Ah, the sounds of life. Cage gets name-dropped by everyone, his epithets repeated blindly but few and far between are the sound artists who actually walk the path and beyond, truly paying attention to the sonic world around us and, most importantly for a "product" like a cd, manage to bring it to the ears of the listener in a convincing manner.

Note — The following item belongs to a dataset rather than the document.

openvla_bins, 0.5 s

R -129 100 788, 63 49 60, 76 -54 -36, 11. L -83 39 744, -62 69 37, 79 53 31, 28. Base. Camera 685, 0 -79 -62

This two-disc release by Gen Ken Montgomery does just that and is one of the more fascinating documents I've heard in a while. His sources might be (mistakenly) described as mundane and range across the natural and manmade landscape: radiators, birds eating, crayons, bath drains, laminators, voices, street noise-all suitable grist. Montgomery enhances these sounds liberally but, crucially, never allows their rough-hewn nature to dissipate to academic musings, always retaining the real life grittiness. Most of the pieces are relatively short, devoting themselves to the exploration and sonic evisceration of a given aural generator. These tend to be more or less impressive on their own (notably, "Goafishbreath", wherein the material is derived from the breaths between words in the text of a spoken story), but the several lengthier works take on epic scalar qualities, not so much imposed by the composer, but evolving from their own inherent complexity. "Father Demo Swears", for violin, voice, microphone hung outside window and four simultaneously played cassettes, swells into an immense maelstrom or roars, clicks, drones, engines, dog barks and who-knows-what-else, always retaining an organic integrity that allows it to unfold in almost narrative fashion. Superb and challenging in an entirely different fashion, "Droneskipclickloop" begins as a quasi-natural soundscape full of what seem to be augmented emulations of insect chirpings and the like, forming overlapping repeated patterns. Over the course of its 52 minutes, however, it evolves into a relentless series of loops, more purely electronic in aspect, the in cessant patterns iterated in a way that verges on the seriously aggravating but tiptoeing on the boundary between that and absolutely absorbing. It even establishes a subtly funky groove about half way through.
Challenging stuff, for the conception and forceful imagination behind the pieces as much as for the sounds themselves, it is highly recommended to all connoisseurs of noise.